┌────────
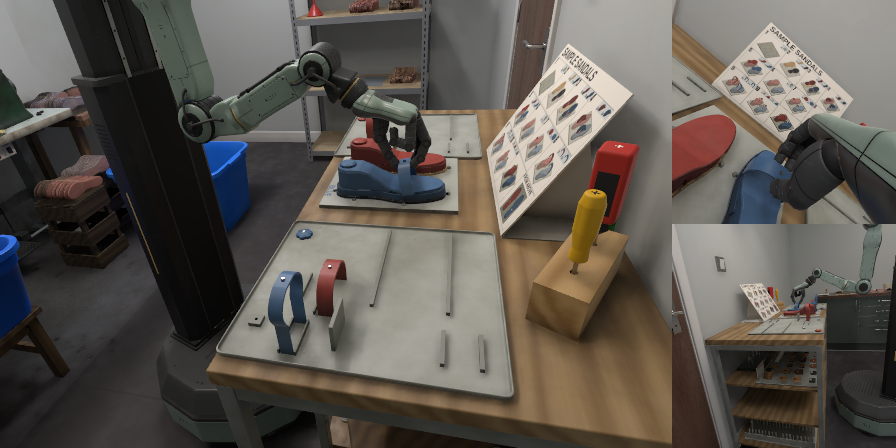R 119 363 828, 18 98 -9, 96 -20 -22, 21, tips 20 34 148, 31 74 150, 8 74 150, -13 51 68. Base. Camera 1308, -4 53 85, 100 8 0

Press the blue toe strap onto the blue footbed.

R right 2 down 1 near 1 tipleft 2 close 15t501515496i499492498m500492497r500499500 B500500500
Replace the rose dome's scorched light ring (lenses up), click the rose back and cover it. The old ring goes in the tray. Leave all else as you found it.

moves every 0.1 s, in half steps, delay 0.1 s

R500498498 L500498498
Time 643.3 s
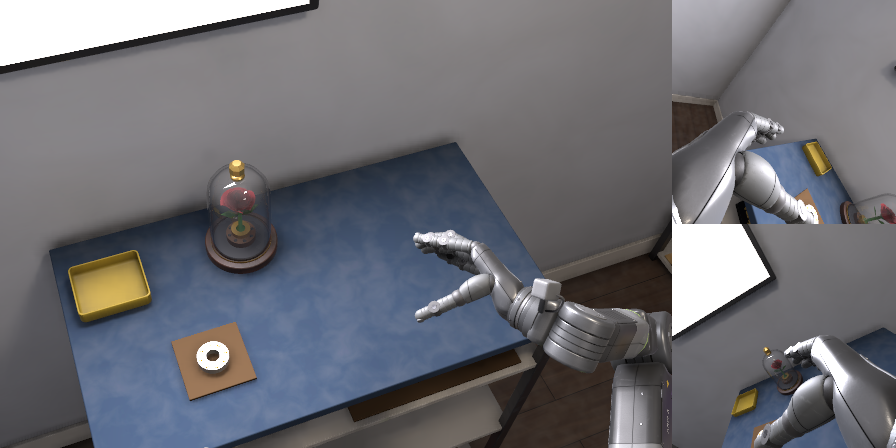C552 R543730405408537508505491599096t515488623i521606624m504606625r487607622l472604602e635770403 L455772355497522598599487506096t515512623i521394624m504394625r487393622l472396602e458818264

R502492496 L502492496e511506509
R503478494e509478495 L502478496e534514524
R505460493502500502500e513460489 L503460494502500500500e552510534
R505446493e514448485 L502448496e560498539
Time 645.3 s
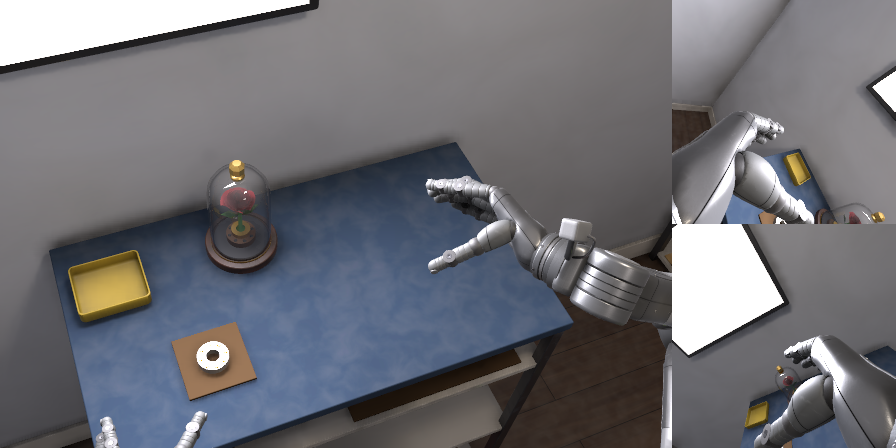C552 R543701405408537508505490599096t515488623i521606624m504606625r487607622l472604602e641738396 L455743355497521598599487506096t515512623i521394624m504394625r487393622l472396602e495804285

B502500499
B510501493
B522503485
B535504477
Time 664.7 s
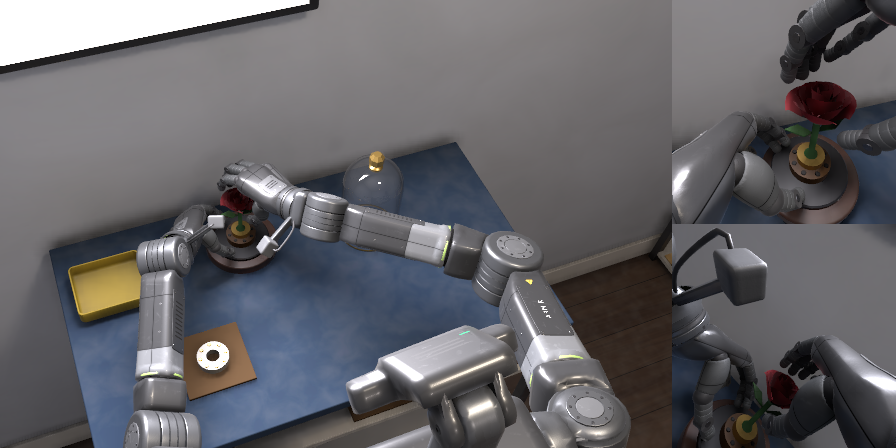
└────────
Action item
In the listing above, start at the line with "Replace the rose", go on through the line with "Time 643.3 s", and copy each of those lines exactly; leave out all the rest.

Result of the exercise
Replace the rose dome's scorched light ring (lenses up), click the rose back and cover it. The old ring goes in the tray. Leave all else as you found it.

moves every 0.1 s, in half steps, delay 0.1 s

R500498498 L500498498
Time 643.3 s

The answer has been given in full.